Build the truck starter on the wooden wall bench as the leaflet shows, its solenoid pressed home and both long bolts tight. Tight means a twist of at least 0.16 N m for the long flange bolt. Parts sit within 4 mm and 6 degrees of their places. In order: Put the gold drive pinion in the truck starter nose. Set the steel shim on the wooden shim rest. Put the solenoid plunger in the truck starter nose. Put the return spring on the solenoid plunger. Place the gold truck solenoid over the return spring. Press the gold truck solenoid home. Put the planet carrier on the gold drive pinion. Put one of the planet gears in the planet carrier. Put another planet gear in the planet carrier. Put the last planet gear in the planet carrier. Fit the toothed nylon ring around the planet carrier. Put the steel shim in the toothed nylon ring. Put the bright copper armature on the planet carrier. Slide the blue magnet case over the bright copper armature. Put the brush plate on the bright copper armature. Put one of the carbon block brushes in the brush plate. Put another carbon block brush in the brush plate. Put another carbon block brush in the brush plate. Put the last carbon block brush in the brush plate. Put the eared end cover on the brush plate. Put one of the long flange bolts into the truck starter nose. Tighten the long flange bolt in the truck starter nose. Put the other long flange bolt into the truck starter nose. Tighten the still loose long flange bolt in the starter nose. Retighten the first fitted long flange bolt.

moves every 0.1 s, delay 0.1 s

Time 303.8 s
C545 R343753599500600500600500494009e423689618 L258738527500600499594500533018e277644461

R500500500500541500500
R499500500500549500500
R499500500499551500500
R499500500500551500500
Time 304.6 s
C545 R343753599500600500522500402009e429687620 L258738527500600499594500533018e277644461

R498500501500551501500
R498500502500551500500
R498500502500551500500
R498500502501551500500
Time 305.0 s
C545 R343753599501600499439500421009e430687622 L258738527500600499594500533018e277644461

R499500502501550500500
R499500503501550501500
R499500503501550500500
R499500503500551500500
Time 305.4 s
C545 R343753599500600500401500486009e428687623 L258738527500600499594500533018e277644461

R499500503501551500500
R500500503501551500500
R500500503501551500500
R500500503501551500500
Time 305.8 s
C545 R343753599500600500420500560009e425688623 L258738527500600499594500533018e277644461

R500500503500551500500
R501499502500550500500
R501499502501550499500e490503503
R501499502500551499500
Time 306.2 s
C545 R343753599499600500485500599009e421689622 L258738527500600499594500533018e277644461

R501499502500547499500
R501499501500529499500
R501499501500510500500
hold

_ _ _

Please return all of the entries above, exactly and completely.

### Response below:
Build the truck starter on the wooden wall bench as the leaflet shows, its solenoid pressed home and both long bolts tight. Tight means a twist of at least 0.16 N m for the long flange bolt. Parts sit within 4 mm and 6 degrees of their places. In order: Put the gold drive pinion in the truck starter nose. Set the steel shim on the wooden shim rest. Put the solenoid plunger in the truck starter nose. Put the return spring on the solenoid plunger. Place the gold truck solenoid over the return spring. Press the gold truck solenoid home. Put the planet carrier on the gold drive pinion. Put one of the planet gears in the planet carrier. Put another planet gear in the planet carrier. Put the last planet gear in the planet carrier. Fit the toothed nylon ring around the planet carrier. Put the steel shim in the toothed nylon ring. Put the bright copper armature on the planet carrier. Slide the blue magnet case over the bright copper armature. Put the brush plate on the bright copper armature. Put one of the carbon block brushes in the brush plate. Put another carbon block brush in the brush plate. Put another carbon block brush in the brush plate. Put the last carbon block brush in the brush plate. Put the eared end cover on the brush plate. Put one of the long flange bolts into the truck starter nose. Tighten the long flange bolt in the truck starter nose. Put the other long flange bolt into the truck starter nose. Tighten the still loose long flange bolt in the starter nose. Retighten the first fitted long flange bolt.

moves every 0.1 s, delay 0.1 s

Time 303.8 s
C545 R343753599500600500600500494009e423689618 L258738527500600499594500533018e277644461

R500500500500541500500
R499500500500549500500
R499500500499551500500
R499500500500551500500
Time 304.6 s
C545 R343753599500600500522500402009e429687620 L258738527500600499594500533018e277644461

R498500501500551501500
R498500502500551500500
R498500502500551500500
R498500502501551500500
Time 305.0 s
C545 R343753599501600499439500421009e430687622 L258738527500600499594500533018e277644461

R499500502501550500500
R499500503501550501500
R499500503501550500500
R499500503500551500500
Time 305.4 s
C545 R343753599500600500401500486009e428687623 L258738527500600499594500533018e277644461

R499500503501551500500
R500500503501551500500
R500500503501551500500
R500500503501551500500
Time 305.8 s
C545 R343753599500600500420500560009e425688623 L258738527500600499594500533018e277644461

R500500503500551500500
R501499502500550500500
R501499502501550499500e490503503
R501499502500551499500
Time 306.2 s
C545 R343753599499600500485500599009e421689622 L258738527500600499594500533018e277644461

R501499502500547499500
R501499501500529499500
R501499501500510500500
hold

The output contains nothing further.